The present study involved the development of simple prediction models using traditional demographic data and anthropometric measures as a clinical tool for the quantification of skeletal muscle mass (SMM). Although several anthropometric prediction models for the estimation of SMM have been proposed in previous studies, the present investigation is a pioneering study by considering age groups in the mathematical equations [9, 20–22].
Incorporating anthropometric variables that are easily measured in clinical practice to compose a mathematical estimation of SMM using CT for comparative purposes could increase the predictive precision compared to anthropometric measures considered separately for the estimation of muscle status in patients. The SMM prediction models for adults and older people included three anthropometric variables: weight, height and calf circumference. The measures are easily obtained in public and private hospitals, requiring only a scale, stadiometer and metric tape.
Age group is an important variable in the assessment of body composition, considering the physiological changes that accompany the aging process, such as a reduction in muscle mass and increase in total adipose tissue. Thus, prediction models for SMM stratifying the sample into adults and older people can provide equations capable of predicting variations in muscle mass that occur with the increase in age [23].

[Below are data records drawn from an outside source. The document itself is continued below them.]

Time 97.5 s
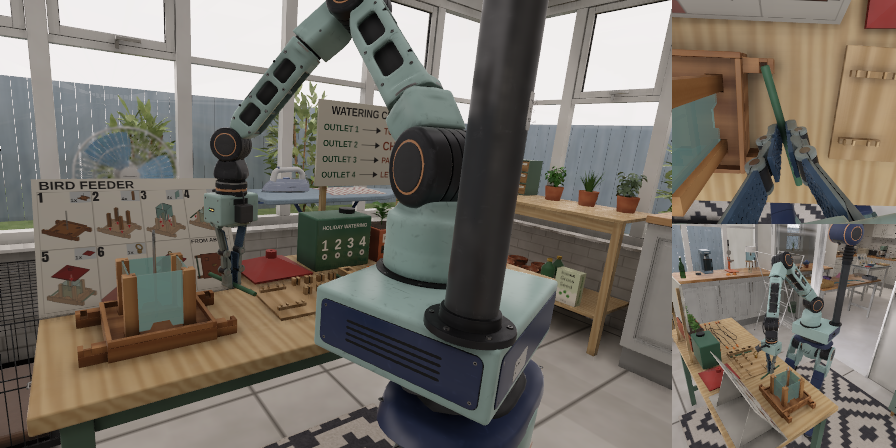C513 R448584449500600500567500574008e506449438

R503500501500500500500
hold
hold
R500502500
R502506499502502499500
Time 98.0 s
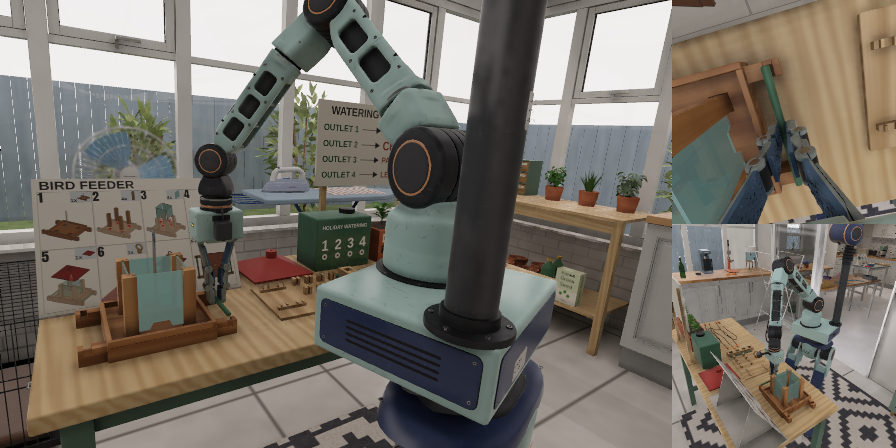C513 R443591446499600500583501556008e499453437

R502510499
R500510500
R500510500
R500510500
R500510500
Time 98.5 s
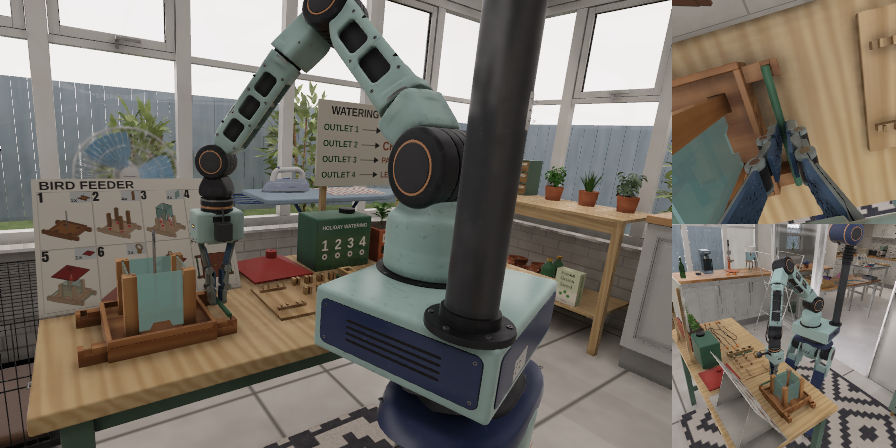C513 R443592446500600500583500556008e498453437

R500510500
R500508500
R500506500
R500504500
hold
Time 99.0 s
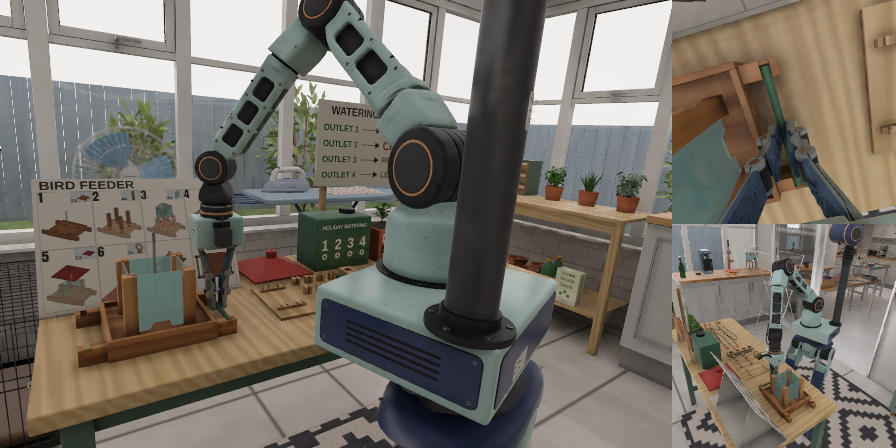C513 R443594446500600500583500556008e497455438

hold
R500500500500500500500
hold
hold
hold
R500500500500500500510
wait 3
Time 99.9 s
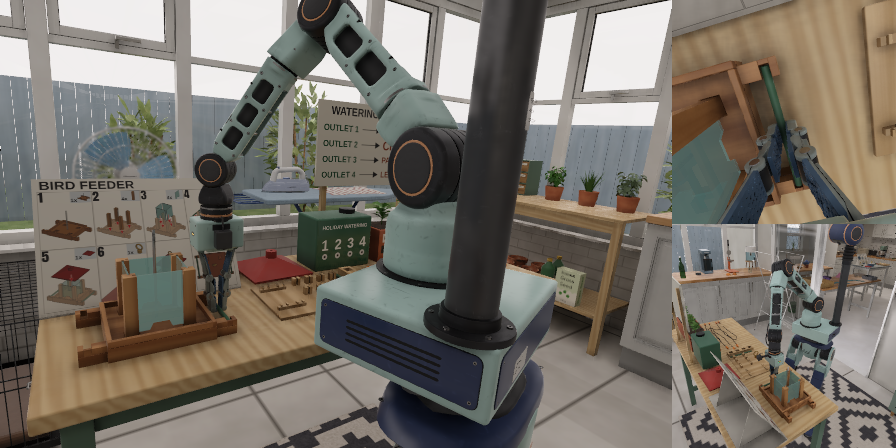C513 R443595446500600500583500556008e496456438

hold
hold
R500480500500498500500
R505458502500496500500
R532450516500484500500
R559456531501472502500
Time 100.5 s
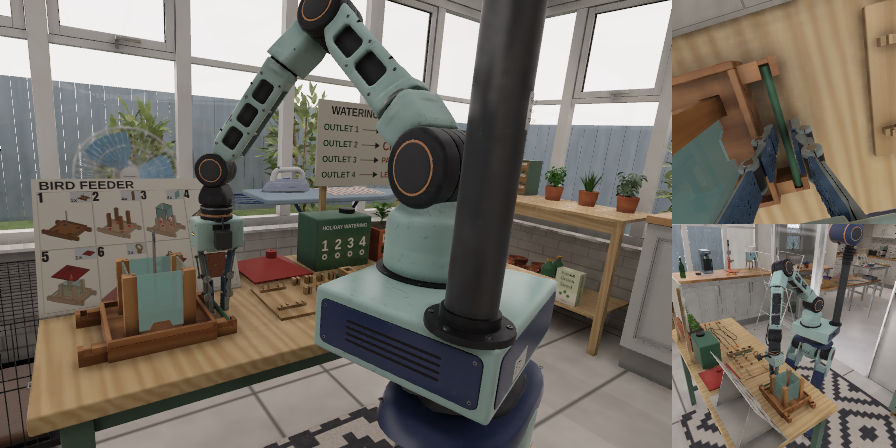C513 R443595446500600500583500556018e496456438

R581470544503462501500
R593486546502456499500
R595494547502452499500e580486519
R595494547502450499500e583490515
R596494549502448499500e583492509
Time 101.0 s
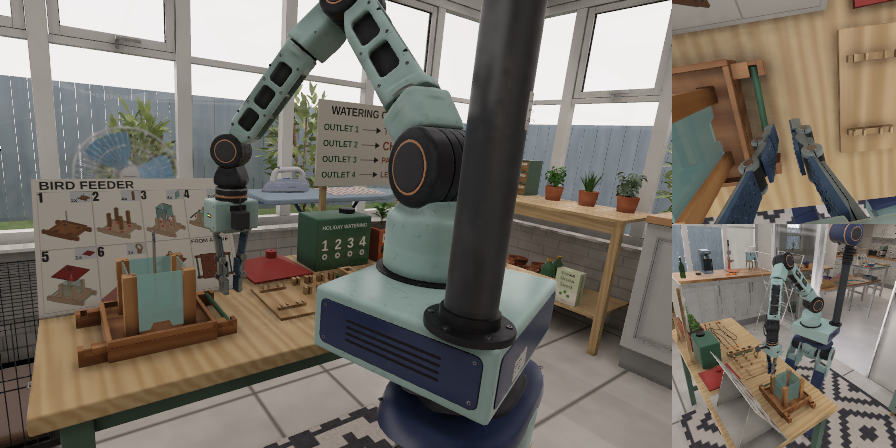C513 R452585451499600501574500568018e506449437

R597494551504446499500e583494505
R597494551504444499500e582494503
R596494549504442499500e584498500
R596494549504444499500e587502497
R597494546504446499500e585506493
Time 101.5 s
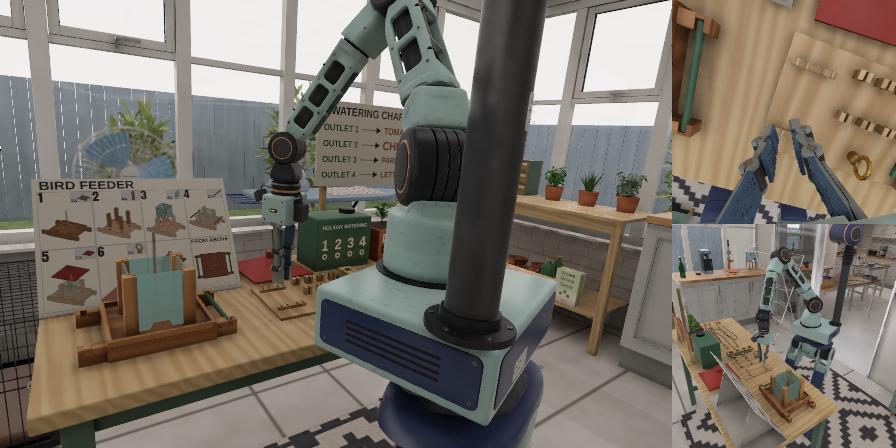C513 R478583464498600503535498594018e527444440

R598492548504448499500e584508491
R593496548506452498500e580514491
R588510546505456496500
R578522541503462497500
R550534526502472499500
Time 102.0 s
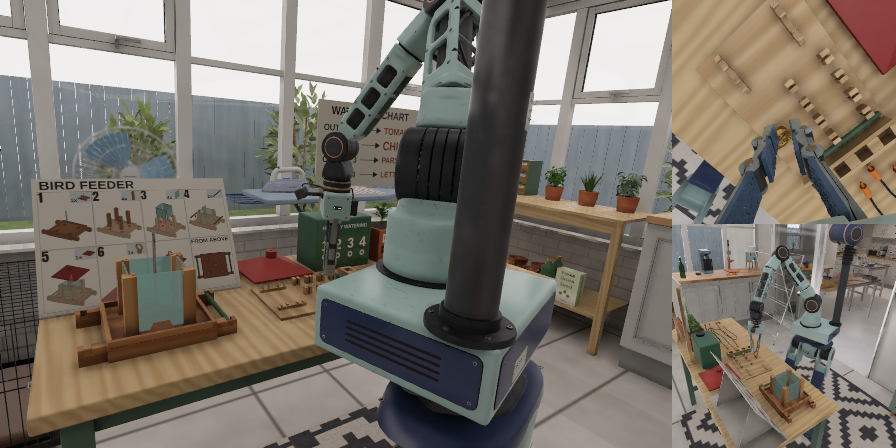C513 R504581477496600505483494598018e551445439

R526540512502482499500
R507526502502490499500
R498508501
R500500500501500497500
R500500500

The equations developed for adults and older people achieved a satisfactory degree of prediction. The relative proportion of variation (R2 value) explained by the prediction equations was higher for adults (0.73) than older people (0.67). This does not necessarily mean that the prediction equation was less precise for older people. It may simply reflect a lower relative quantity of variation that could be explained in this group. This difference between age groups likely reflects the lower muscle mass in older people and greater variability in other tissues, especially fat mass [20].
Calf circumference is a simple, effective muscle mass assessment tool that is easily implemented in the hospital setting, as the measurement that can be performed anywhere and by any person [9]. The present study demonstrated that calf circumference was strongly correlated with SMM measured by CT in adults and older people, as CC was included in the mathematical equations derived from stepwise regression in both age groups.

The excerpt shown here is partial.